Ce fut notamment l’opinion de Bernard Lazare qui me téléphona, au sortir de l’audience, que rien n’était perdu, mais à condition de ne pas rejeter les juges du prétoire dans les camps, au moment des plaidoiries, ce que ne ferait pas Demange, mais ce qui était à craindre si Labori se laissait entraîner à quelque imprudence de parole. Or, non seulement Labori n’avait pas cessé d’irriter les membres du conseil, à la vérité par ce qu’il y avait eu de meilleur et de plus hardi comme par ce qu’il y avait eu de fâcheux dans ses interventions, mais, surtout, il ne retrouvait plus ses moyens que par accès, quand il s’exaltait, et faisait alors plus de mal que de bien.
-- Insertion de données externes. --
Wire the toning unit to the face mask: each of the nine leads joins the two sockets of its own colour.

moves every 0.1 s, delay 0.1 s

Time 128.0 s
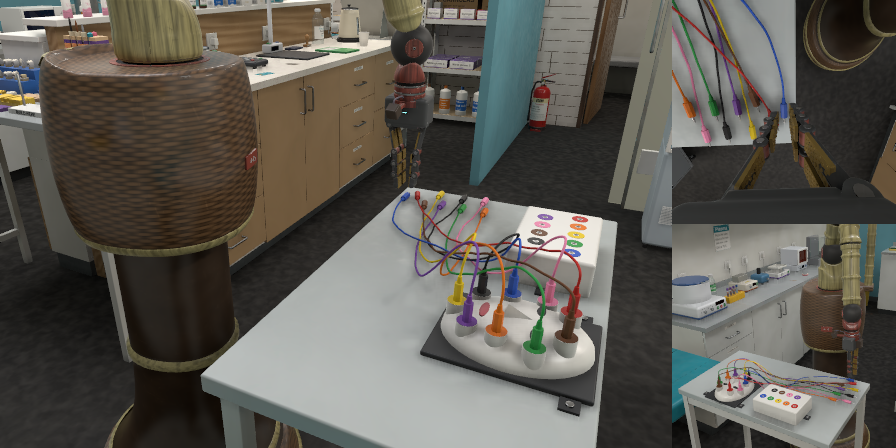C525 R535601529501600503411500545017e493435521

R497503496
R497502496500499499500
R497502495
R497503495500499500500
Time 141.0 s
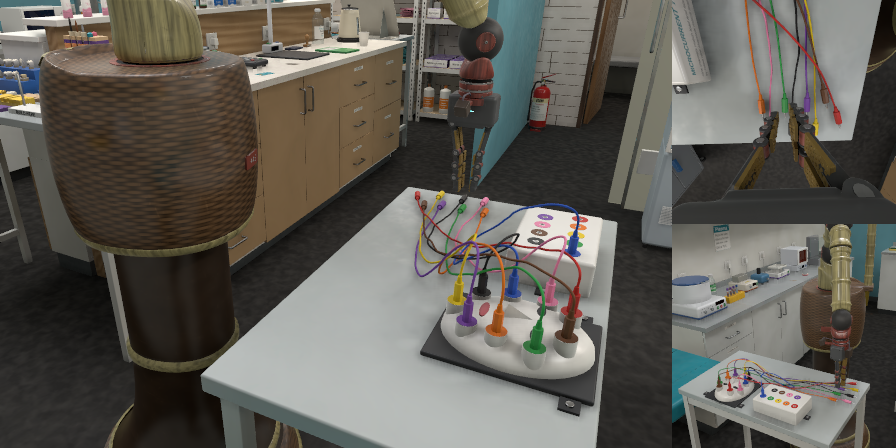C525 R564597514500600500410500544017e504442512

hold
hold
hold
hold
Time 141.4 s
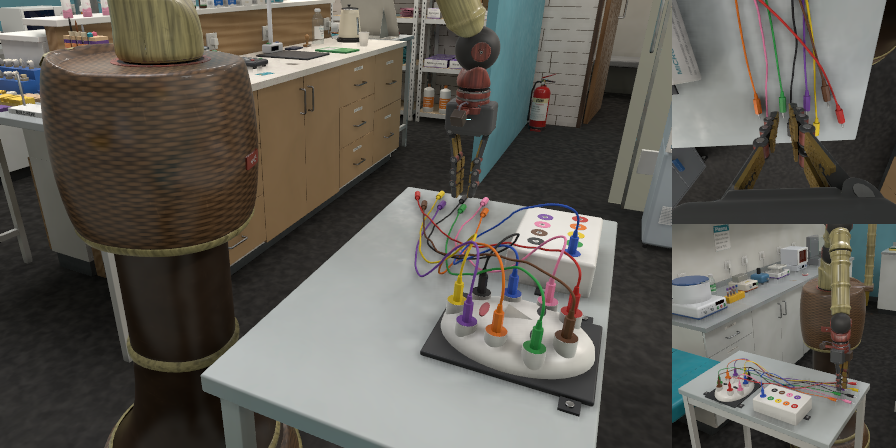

Bernard Lazare était donc d’avis qu’il n’y eût qu’une seule plaidoirie, celle de Demange ; seulement ni Dreyfus ni Mathieu ne pouvaient demander à Labori de renoncer à son discours ; ceux des revisionnistes rennais qui souhaitaient, eux aussi, qu’il ne parlât pas, n’étaient pas davantage en situation de l’en prier ; dès lors, il fallait que le conseil vînt des amis de Paris et, si possible, de Clemenceau.

La communication de Bernard Lazare me surprit d’autant moins que la même idée m’était venue. Depuis quelque temps, ceux des militants qui étaient restés à Paris et qui respiraient un air moins embrasé, étaient devenus très prudents ; même Pressensé, toujours excessif, avait déconseillé à Trarieux de déposer, en se couvrant de l’opinion, qui lui avait été inexactement rapportée, de Waldeck-Rousseau[1]. Cependant, à la réflexion, j’avais changé d’avis ; tout

  1. Je fus informé de l’incident par Trarieux lui-même.